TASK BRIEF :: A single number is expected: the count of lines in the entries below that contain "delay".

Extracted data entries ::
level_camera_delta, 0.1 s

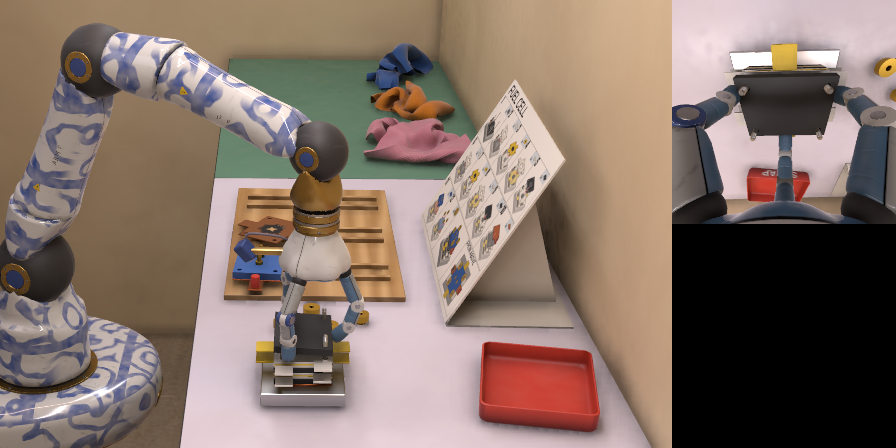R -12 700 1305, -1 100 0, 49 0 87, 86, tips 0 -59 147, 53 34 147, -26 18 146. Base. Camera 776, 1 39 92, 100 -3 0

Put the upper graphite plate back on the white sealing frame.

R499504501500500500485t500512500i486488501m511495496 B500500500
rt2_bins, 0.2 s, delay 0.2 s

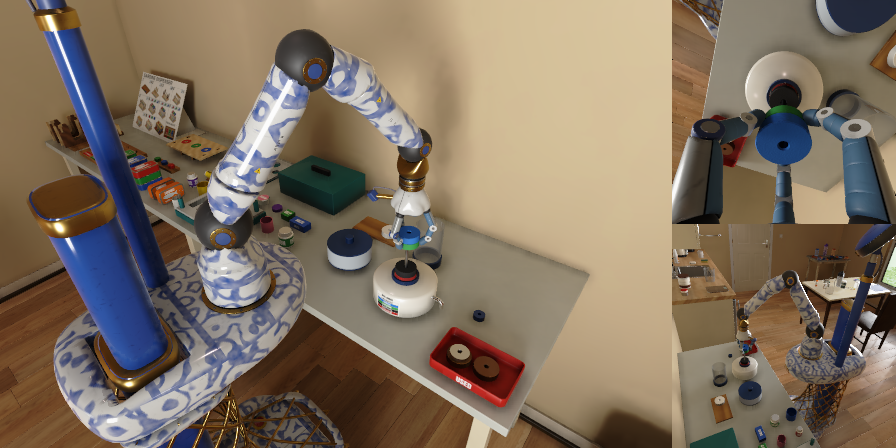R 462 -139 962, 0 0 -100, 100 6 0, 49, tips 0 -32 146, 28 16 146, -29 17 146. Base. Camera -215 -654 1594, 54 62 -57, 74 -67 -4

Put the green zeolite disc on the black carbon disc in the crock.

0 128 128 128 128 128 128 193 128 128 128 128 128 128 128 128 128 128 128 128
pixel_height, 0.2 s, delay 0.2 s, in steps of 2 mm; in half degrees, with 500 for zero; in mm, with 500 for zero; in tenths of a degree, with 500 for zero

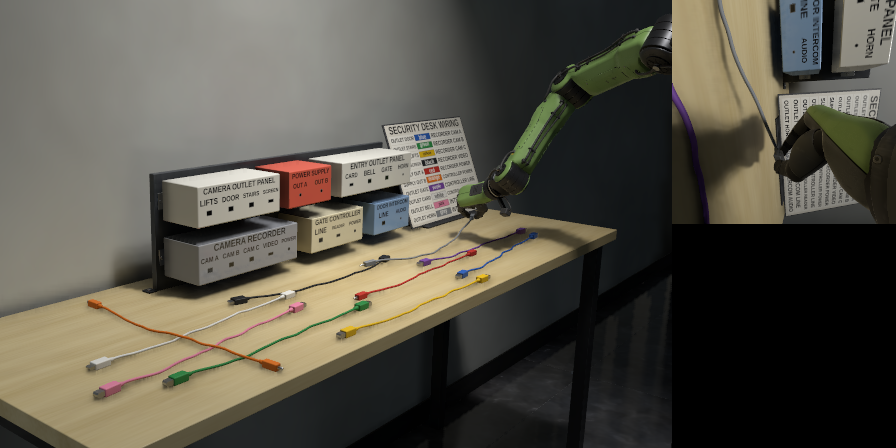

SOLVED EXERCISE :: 2